Il pullman che ogni mattina accompagna i dipendenti rossanesi al Tribunale di Castrovillari

Il pullman che ogni mattina accompagna i dipendenti rossanesi al Tribunale di Castrovillari

ROSSANO – Fuori è ancora buio. Rispetto ad uno strano inverno tiepido, fa freddo, ma non è certo questo ad intimorirli. Molti sono con la colazione da pic nic in mano, altri viaggiano più leggeri.
I circa trenta dipendenti – oggi – del Tribunale di Castrovillari che partono da Rossano perché per una vita hanno frequentato il Palazzo di Giustizia rossanese, diligentemente salgono sul pullman che li condurrà alle falde del Pollino, dopo aver scambiato quattro chiacchiere nei pressi della fermata, alla stazione ferroviaria. Altrettanti, per un totale di circa settanta persone, partono in auto, organizzandosi, perché gli orari di lavoro non coincidono con quelli del torpedone. Tutti, di certo, non hanno digerito il “trasferimento forzato” a Castrovillari.
E non perché debbano partire alle sei del mattino per far ritorno a casa un po’ prima delle diciassette. Ma perché frequentano un luogo di lavoro, a loro dire, poco idoneo ad ospitare due Tribunali. Lungo il viaggio raccogliamo il resoconto di una giornata, colma di mille problemi e di altrettanti disagi.
Una signora in prima fila, che si descrive come “alla soglia dei sessanta”, è avvilita nel mostrare sul telefonino alcune foto che la ritraggono intenta nel suo lavoro: “Vede – racconta a “L’Eco” – questa sono io seduta per terra, alla mia età, a scartabellare faldoni che pesano anche cinque chili.
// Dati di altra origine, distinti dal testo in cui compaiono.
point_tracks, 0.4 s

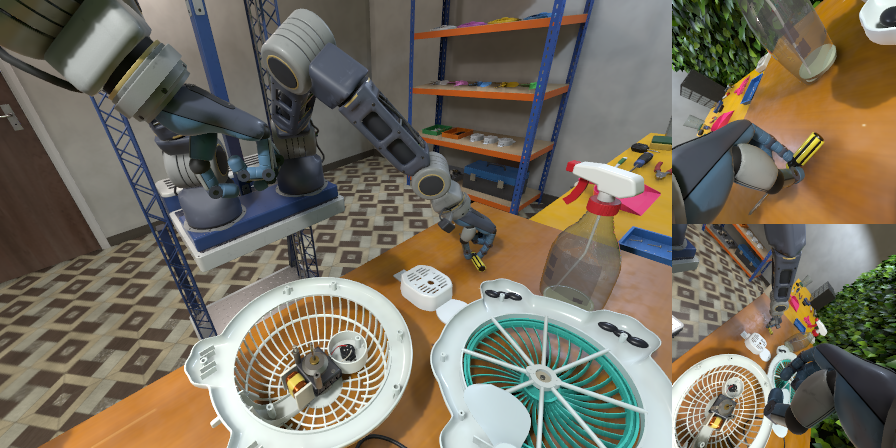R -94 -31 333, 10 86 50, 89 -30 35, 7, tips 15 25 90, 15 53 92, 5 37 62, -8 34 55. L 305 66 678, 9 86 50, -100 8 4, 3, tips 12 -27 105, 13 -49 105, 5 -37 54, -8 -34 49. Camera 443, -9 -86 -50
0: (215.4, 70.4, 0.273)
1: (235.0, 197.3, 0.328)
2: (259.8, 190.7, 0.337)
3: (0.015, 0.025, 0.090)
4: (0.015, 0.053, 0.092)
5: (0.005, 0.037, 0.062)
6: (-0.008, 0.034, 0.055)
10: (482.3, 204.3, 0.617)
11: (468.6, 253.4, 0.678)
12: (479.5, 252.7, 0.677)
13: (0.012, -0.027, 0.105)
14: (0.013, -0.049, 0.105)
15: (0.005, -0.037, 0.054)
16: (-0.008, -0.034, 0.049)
Non abbiamo scrivanie, perché già occupate e siamo costrette finanche a portarci da casa la carta igienica”.
Chi è impiegato all’Ufficio Unep descrive il suo lavoro in spazi angusti. “Siamo in 15 e facciamo a turno per due scrivanie disponibili. Ma ciò che è peggio è il viavai degli atti fra Rossano e Castrovillari che aggrava notevolmente spese e tempi”.
La loro giornata inizia alle 5 “perché alle 6,15 si parte con un panino e una bottiglietta d’acqua”.
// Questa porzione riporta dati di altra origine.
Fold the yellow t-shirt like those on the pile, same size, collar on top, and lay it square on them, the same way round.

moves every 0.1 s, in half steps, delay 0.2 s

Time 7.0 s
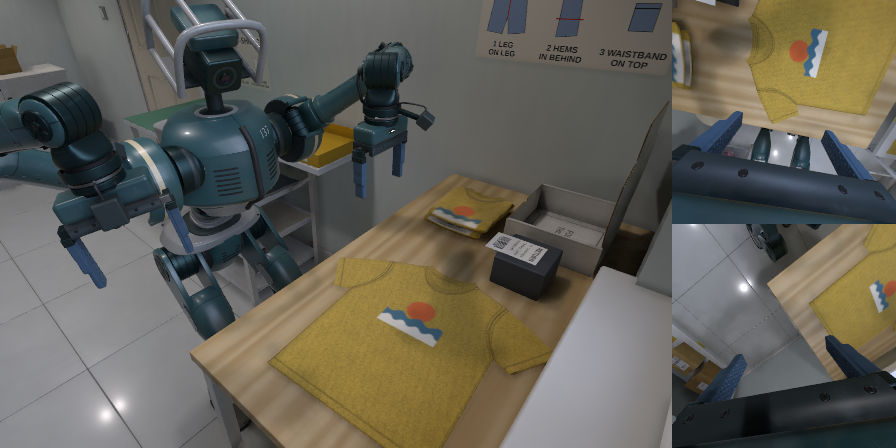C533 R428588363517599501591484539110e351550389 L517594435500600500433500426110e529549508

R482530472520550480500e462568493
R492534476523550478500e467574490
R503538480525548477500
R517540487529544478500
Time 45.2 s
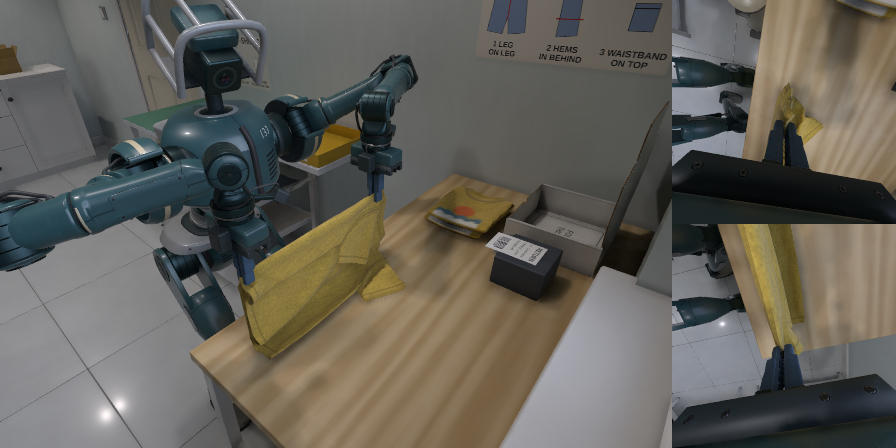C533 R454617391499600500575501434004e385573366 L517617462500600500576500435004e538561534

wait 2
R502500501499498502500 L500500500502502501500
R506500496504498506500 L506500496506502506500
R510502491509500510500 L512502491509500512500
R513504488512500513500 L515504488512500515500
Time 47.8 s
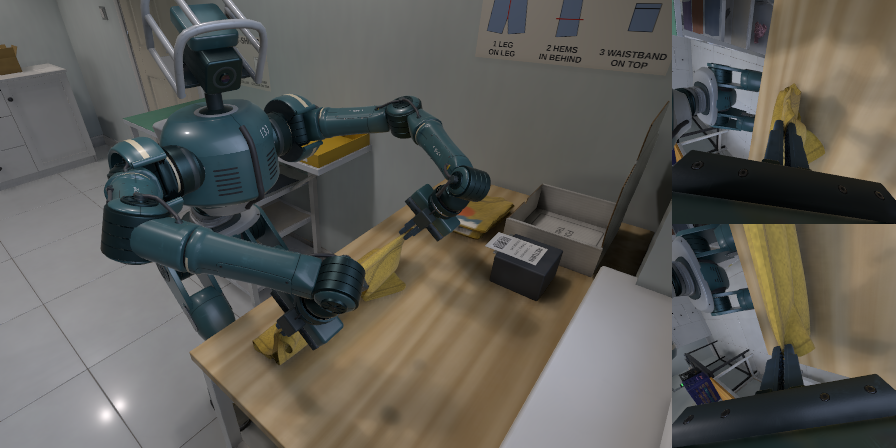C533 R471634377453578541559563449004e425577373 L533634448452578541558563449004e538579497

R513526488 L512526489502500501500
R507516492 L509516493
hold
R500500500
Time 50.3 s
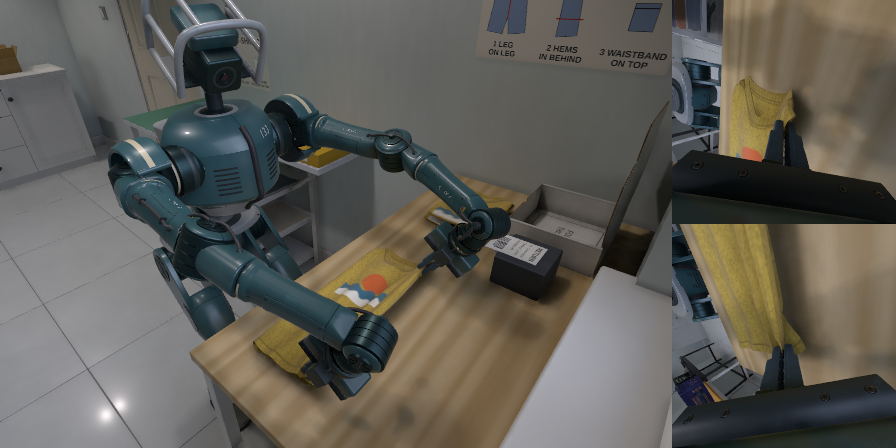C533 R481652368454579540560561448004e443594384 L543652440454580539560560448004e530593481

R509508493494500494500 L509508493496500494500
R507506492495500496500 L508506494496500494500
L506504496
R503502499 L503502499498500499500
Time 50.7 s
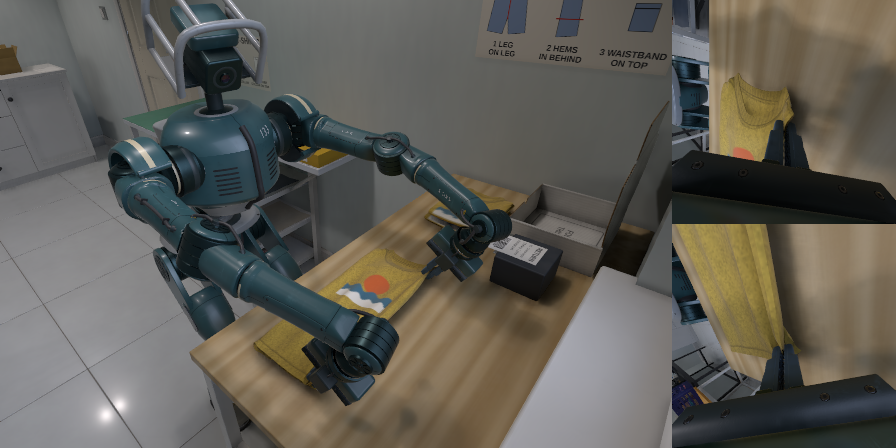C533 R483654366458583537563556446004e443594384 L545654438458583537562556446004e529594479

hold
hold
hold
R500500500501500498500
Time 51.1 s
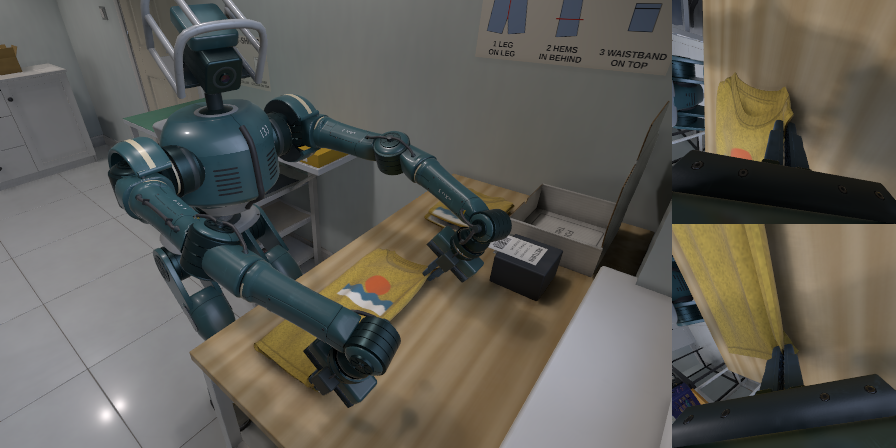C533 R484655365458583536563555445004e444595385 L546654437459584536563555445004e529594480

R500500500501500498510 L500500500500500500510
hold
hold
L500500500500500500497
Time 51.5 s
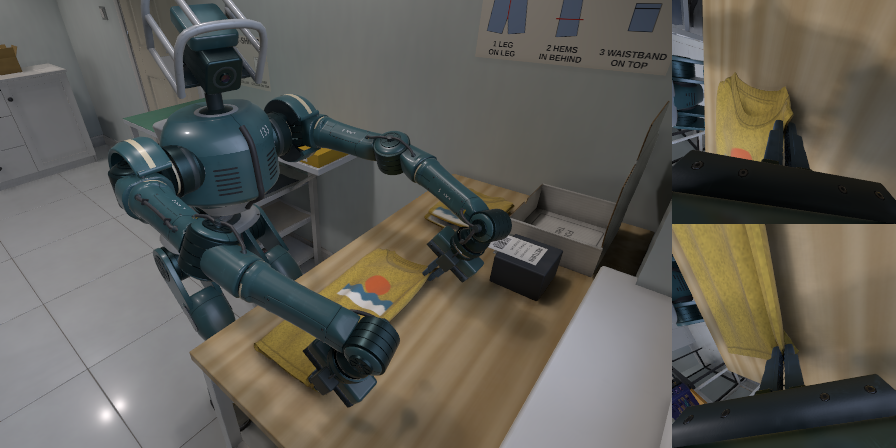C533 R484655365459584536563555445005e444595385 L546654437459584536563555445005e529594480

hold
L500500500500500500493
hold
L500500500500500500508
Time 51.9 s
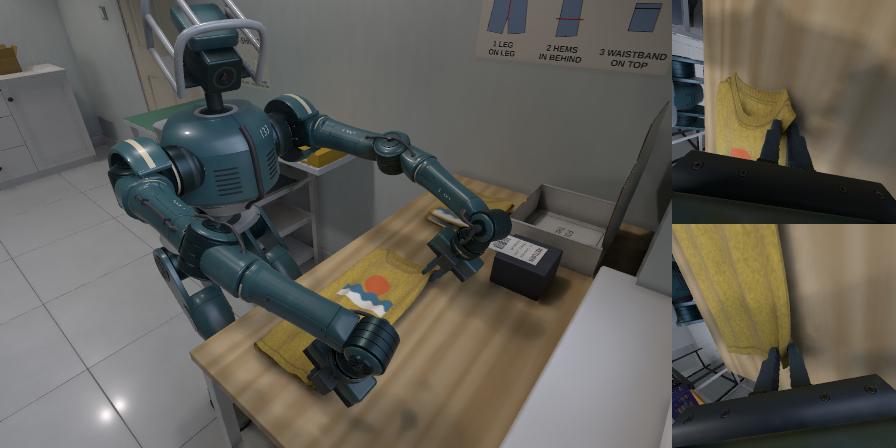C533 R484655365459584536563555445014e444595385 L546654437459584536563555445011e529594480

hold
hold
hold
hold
“Ogni giorno spendiamo, fra viaggio e pranzo, poco più di 10 euro, mentre quelli che si organizzano con le auto, perché costretti dagli orari di lavoro a non poter utilizzare il pullman che riparte per Rossano alle 15, molto di più”. A proposito di spese, un dipendente dell’Ufficio Unep rammenta che “a Rossano una notifica penale costava 51 centesimi. Oggi, invece, si spedisce tutto per posta con un costo della raccomandata che varia fra gli 8 ed i 10 euro per un totale di circa 300 notifiche giornaliere. E meno male – è l’amara conclusione – che questa doveva essere un’operazione per abbattere i costi!”
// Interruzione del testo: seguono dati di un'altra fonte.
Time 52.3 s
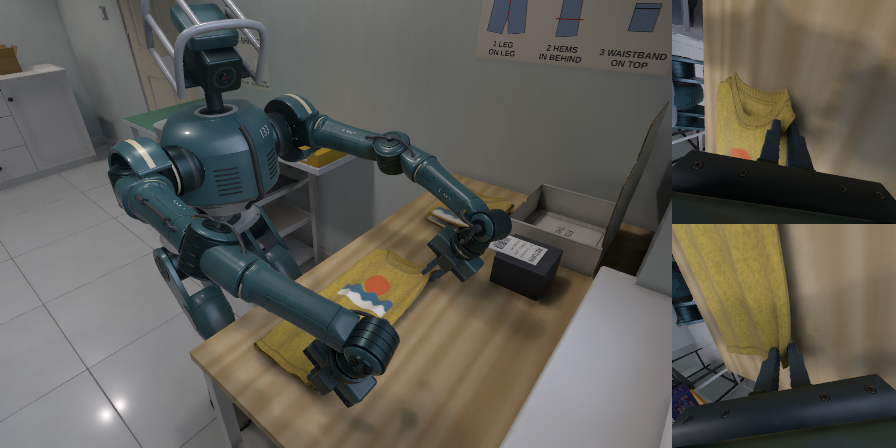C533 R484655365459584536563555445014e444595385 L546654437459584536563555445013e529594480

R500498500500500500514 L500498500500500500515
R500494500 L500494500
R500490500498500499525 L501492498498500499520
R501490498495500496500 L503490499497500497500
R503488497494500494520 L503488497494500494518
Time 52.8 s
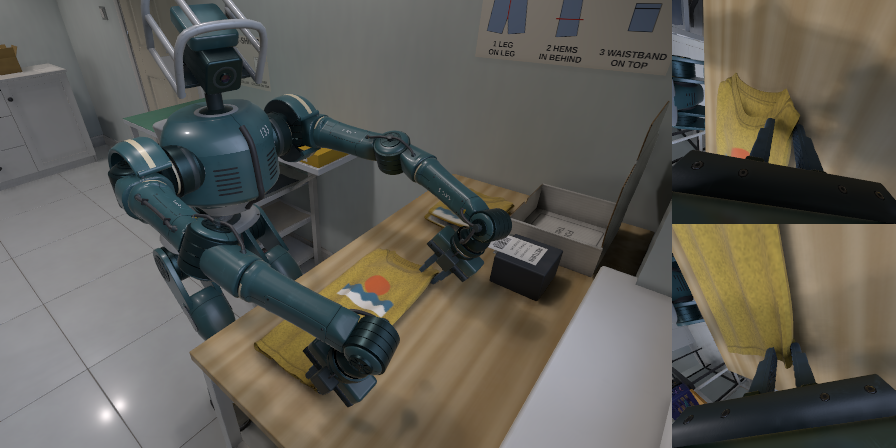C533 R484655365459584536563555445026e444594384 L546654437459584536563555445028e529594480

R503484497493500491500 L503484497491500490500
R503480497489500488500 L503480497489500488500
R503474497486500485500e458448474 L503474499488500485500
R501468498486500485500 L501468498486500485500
“Noi del dibattimento – aggiunge un’altra dipendente – siamo costretti a lavorar per terra, spaccandoci la schiena col peso dei faldoni. Rossano ha portato a Castrovillari l’80% di lavoro in più ma noi facciamo il nostro ed i dipendenti locali il loro. Di certo, se di accorpamento doveva trattarsi, nel nostro ufficio non c’è stato perché è mancata una integrazione funzionale fra uffici”.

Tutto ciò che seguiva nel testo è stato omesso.